第17話 『水族館、時々、ドキドキ』
「ん〜っ! 『絵師100』楽しかった〜っ!」
ケバブを食べた後、時間通りUDXに戻った俺たちは、絵師100人展を楽しんだ。
世界を代表する、100人のイラストレーターが書いた、様々なイラストは、一つのテーマに沿っているのに、描く人によって、全然違う物になっていたり、また推しの先生のイラストはやっぱり目を惹きつける、何かがあったりと。
そこにイラストが展示してあるだけなのに、言葉にできない感動や、高揚感を生み出すのは、きっとイラストレーターという、プロの技なのだろう。
手に持った袋を揺らす詩帆さんに、俺は口を開いた。
「今年もすごかったね。やっぱりサボテン先生のイラストは迫力があった」
「うんっ! わかる! 入り口にあったイラストとか、あとやっぱり……」
「「鹿野先生」」 「だな」「だよねっ!」
そんな風に、詩帆さんとハモって、お互いに小さく笑い合った。
「あはは。そういえばさ、隼人くんはこの後どうする?」
と、詩帆さんに聞かれ、スマホに目をむける。
時刻は午後、1時半。
まだ、解散するのは早い時間だろう。
これからレモブに寄って、絵師100人展のキャンペーン色紙をもらっても、まだ時間は十分に余る。

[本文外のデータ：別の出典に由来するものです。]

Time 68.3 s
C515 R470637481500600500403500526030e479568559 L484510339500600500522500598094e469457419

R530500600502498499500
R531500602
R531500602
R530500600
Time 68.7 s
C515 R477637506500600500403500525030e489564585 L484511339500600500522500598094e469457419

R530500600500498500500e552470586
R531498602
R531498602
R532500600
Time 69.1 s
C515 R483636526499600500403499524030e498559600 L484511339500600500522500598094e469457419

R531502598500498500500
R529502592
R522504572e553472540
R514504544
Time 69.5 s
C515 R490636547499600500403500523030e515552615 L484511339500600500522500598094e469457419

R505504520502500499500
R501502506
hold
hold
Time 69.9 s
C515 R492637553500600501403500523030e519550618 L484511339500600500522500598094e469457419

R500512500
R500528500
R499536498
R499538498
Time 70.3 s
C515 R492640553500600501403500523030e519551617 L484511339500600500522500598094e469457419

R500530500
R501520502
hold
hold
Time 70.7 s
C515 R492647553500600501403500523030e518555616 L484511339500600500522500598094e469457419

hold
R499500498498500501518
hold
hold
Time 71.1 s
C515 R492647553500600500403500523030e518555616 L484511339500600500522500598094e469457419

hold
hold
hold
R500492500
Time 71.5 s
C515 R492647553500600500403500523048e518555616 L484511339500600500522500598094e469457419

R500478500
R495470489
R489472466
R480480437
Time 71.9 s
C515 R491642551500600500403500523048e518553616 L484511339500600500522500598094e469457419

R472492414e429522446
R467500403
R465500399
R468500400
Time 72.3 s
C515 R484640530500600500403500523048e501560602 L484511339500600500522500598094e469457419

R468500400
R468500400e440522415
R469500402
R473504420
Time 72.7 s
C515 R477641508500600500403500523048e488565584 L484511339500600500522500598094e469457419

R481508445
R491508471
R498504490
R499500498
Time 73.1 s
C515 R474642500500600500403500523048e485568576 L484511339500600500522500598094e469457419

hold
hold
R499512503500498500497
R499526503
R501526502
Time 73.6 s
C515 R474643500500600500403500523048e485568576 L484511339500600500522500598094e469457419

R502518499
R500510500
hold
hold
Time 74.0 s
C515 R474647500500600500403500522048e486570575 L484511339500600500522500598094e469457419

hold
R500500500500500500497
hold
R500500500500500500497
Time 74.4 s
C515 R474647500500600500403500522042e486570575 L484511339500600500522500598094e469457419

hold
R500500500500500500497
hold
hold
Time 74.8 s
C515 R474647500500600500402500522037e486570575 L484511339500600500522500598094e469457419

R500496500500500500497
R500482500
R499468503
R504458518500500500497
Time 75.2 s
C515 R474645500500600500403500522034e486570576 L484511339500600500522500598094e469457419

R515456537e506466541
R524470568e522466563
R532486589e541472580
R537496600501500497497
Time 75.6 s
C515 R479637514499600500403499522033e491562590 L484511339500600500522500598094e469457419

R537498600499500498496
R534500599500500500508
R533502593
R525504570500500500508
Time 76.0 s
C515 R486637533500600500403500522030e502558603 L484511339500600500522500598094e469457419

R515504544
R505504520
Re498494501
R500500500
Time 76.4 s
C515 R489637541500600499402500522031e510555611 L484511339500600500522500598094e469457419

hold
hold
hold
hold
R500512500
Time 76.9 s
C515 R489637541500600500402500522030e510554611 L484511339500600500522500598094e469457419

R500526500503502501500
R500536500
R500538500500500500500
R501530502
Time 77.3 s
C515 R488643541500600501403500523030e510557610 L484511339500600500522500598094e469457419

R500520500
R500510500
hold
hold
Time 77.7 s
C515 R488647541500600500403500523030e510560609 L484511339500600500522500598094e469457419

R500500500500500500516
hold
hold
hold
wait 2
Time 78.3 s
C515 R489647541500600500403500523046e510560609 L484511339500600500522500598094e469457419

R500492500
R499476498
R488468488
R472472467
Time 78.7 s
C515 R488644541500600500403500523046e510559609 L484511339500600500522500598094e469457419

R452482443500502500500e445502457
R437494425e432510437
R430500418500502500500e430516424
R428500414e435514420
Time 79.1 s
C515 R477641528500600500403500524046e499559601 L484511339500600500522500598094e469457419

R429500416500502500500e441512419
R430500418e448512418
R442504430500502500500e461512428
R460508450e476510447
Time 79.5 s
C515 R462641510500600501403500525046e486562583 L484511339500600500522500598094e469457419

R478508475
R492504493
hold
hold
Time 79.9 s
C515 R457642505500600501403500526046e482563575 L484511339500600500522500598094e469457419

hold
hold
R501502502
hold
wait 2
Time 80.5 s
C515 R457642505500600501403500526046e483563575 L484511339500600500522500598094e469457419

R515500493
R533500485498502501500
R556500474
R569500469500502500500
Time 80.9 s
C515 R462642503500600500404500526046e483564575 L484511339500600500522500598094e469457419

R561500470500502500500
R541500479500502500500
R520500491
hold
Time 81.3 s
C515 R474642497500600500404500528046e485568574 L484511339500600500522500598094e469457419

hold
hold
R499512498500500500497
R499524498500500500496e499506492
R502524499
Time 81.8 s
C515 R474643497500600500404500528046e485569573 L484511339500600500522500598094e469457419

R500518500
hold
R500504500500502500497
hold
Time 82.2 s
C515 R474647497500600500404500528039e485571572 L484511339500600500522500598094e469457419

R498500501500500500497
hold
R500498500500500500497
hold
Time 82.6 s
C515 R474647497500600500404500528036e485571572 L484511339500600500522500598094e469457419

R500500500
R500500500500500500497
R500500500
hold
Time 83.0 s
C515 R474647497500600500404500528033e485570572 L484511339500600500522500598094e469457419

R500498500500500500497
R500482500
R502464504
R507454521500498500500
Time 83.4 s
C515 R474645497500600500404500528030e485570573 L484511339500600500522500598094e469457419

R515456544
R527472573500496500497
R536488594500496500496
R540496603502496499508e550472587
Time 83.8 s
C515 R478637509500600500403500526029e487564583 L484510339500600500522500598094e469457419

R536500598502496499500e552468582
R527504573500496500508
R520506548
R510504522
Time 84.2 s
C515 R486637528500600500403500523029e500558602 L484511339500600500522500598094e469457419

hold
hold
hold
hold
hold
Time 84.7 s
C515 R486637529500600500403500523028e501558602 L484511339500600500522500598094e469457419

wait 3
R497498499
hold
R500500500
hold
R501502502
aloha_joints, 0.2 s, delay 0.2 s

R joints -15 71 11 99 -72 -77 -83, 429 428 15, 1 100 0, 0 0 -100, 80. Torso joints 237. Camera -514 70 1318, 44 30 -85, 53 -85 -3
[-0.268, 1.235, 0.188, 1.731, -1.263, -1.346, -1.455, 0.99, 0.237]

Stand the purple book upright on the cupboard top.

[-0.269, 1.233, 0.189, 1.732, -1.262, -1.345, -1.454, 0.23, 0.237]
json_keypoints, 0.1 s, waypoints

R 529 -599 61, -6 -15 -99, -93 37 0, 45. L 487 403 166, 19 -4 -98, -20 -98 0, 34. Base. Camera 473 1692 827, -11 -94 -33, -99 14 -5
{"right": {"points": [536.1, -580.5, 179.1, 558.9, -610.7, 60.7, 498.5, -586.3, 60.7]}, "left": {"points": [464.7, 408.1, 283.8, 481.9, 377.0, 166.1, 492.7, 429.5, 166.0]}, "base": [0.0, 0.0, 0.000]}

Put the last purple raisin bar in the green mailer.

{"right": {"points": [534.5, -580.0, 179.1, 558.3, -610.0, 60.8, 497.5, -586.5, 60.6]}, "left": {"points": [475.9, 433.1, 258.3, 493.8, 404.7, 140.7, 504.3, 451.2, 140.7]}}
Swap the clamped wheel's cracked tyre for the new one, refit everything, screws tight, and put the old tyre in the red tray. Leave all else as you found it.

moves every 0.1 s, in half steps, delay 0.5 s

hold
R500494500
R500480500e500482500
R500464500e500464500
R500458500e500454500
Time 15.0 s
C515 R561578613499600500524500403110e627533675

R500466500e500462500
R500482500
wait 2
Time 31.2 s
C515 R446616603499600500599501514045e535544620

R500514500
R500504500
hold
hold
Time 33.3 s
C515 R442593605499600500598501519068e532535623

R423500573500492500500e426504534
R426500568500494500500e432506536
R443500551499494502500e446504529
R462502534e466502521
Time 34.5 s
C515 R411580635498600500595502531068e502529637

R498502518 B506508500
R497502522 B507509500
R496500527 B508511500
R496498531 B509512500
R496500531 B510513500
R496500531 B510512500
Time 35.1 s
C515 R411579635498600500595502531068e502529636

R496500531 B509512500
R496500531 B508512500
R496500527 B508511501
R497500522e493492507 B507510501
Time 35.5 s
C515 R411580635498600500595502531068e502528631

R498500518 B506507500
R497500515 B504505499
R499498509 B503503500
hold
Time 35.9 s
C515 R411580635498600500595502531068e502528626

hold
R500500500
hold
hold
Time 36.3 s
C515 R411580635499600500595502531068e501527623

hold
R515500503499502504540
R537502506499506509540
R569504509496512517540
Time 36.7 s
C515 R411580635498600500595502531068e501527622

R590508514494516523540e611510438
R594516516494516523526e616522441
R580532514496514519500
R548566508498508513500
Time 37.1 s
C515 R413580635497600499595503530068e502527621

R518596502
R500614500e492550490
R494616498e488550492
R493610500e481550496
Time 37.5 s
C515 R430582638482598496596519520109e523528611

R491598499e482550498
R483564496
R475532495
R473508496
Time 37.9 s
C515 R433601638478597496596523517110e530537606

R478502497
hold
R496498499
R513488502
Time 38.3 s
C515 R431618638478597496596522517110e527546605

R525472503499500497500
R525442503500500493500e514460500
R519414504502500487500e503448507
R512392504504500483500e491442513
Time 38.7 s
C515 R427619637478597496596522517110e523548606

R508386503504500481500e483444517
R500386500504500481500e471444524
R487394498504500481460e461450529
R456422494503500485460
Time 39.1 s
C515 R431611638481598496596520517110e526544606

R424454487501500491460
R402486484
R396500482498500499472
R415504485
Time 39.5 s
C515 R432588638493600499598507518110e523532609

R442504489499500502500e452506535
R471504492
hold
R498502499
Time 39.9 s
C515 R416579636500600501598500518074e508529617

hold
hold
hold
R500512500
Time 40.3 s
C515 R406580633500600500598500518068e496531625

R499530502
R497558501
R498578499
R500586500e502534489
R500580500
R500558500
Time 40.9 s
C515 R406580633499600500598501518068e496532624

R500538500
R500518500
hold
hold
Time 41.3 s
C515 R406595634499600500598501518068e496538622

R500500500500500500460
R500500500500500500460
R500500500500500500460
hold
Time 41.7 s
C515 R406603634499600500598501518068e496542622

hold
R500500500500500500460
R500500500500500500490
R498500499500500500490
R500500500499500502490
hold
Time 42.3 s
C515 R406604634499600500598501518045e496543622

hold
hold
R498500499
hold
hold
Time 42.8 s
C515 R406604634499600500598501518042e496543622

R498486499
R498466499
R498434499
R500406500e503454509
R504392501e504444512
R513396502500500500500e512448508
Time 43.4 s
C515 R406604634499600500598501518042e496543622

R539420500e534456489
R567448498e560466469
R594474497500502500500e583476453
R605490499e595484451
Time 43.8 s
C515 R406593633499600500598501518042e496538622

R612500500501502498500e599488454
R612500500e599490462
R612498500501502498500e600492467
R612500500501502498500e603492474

だけど、もうそれ以外、正直見るところは思い浮かばなかった。
だから。
「んー、俺は特に見る所がないから、帰ろうかなって」
そう伝えた。
しかし、「え……」と、驚いたような表情を浮かべたあと、詩帆さんはすぐに眉を寄せる。
そして、「ちょっと待って」とスマホを取り出し、画面を操作し始めた詩帆さん。
しばらくして、こちらに視線を送ると、
「えーっと、さ。つまり隼人くんは、このあと暇ってこと?」
「うん。まぁ」
「それならさ……」
そう言って、詩帆さんは俺の長袖の袖口を摘むと、視線を逸らす。
どこか気恥ずかしそうに、スマホを持った手で口元を隠すと、
「このあと、ちょっと付き合ってほしい」
そう、言って、やや上目遣いにこちらに視線を送った。
少しでけ、赤くなっている詩帆さんの頬に、思わずどきりとして。
「あぁ。まぁ暇だから、全然……」
そんな風に、不器用に頷く俺であった。
「……」
あれから、約30分。
一度総武線の電車に乗り、浅草橋で乗り換えをした俺たちは、本所吾妻橋駅で降りた。
電車に乗っている間、何度もスマホを持ったり、画面を操作して時々顔を赤くしている詩帆さんは不思議だったけど……。
まぁ、彼女なりに、何かあるのだろう。
そして、歩くこと数分。
「おー、こう見ると結構高いんだな」
見上げたくなくても、自然と上方斜めに顎が持ち上がる。
俺たちがやってきたのは、世界一高い電波塔と名高い、『東京スカイツリー』だった。
この場所は、東京を一望出来る展望台としても有名で、一年中、季節を問わずに多くの人が訪れる観光スポットとなっている。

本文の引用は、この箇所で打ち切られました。